Optimizing Agent Workflows for Modern LLMs
Writing effective agent skills requires deep knowledge of prompt engineering. With the release of advanced reasoning models like Claude 3.5 Sonnet, ChatGPT o1, and DeepSeek-V3, prompt templates must focus on structured thinking. Developers are encouraged to use XML tags (e.g., <thought>, <context>, and <rules>) to isolate execution boundaries. Standardized prompts prevent agents from suffering from context drift, ensuring that long-running tasks remain aligned with the initial system parameters.
Exploring by SOC Occupations and Creator Profiles
What makes SkillMD unique is its taxonomy. Instead of simple text search, we parse and organize files according to the Standard Occupational Classification (SOC) system. This means you can discover skills written for Computer and Mathematical roles, Business and Financial operations, Legal, Design, and and Educational Instruction fields. By tracking creator profiles, developers can study how different teams organize their custom instructions, compare version updates, and fork public configs for specialized enterprise use cases.

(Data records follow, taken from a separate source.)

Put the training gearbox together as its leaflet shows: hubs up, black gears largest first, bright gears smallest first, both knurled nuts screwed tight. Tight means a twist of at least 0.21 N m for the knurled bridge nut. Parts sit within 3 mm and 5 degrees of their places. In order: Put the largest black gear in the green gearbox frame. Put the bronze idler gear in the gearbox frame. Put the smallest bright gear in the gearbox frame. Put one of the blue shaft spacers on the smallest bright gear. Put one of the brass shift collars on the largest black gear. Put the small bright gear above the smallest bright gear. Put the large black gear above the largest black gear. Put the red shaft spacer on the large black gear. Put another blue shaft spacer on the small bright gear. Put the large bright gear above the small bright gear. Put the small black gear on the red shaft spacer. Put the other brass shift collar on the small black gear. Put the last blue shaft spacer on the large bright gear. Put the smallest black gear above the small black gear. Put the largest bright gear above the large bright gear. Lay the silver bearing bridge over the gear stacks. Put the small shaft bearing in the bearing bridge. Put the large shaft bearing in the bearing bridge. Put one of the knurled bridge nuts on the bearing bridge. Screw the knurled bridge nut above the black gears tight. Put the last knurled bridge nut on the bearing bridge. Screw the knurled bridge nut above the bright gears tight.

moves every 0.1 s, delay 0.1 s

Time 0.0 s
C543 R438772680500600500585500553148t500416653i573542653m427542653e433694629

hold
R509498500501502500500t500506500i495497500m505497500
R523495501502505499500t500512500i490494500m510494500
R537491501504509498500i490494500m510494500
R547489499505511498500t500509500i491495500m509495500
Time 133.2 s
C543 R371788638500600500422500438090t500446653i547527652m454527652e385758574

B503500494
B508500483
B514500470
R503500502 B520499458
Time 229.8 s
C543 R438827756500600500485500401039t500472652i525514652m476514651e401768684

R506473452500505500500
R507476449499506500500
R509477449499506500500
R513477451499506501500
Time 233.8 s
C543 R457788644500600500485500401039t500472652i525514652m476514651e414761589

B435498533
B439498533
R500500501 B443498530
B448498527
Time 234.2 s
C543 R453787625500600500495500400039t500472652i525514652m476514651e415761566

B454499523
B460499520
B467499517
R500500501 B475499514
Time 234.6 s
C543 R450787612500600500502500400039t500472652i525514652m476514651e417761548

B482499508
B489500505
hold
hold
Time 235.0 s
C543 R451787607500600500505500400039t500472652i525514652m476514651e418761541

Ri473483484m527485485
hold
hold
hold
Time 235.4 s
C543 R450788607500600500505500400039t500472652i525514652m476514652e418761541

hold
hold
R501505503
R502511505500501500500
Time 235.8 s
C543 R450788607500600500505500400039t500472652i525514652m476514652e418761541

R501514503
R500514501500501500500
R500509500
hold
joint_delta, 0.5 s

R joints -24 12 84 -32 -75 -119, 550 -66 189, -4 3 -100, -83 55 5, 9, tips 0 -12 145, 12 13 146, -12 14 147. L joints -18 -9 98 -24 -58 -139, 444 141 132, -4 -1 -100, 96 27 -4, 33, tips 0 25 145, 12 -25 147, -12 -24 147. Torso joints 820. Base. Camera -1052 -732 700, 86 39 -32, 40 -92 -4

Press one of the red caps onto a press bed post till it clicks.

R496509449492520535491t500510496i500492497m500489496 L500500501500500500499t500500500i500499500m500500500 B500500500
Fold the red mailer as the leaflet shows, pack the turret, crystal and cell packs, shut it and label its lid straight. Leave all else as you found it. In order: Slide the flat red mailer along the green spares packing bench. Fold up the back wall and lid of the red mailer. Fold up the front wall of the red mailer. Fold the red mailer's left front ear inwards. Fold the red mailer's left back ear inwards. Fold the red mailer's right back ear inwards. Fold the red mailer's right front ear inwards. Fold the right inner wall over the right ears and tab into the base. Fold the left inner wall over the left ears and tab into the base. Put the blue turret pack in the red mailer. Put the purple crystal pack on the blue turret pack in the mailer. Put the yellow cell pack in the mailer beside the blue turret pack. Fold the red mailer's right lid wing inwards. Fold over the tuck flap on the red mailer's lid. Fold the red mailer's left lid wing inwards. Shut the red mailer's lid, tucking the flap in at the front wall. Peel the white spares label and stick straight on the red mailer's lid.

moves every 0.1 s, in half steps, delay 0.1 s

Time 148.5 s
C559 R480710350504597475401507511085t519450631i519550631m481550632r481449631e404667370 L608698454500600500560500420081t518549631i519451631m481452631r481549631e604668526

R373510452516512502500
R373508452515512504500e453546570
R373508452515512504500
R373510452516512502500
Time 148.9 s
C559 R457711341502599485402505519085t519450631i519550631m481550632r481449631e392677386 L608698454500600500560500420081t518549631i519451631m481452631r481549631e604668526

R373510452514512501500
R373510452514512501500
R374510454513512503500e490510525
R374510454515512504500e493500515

SkillMD operates as a high-performance index running on a fast Go backend and a highly responsive Astro SSR frontend. All search queries execute in milliseconds, featuring smart debouncing to prevent multiple API requests while keeping user data secure. Join our community of developers to standardize your AI agent instructions and optimize your LLM prompting workflows today.
Frequently Asked Questions
A practical guide to agent skills: what they are, how to inspect them, and how SkillMD helps you explore the ecosystem.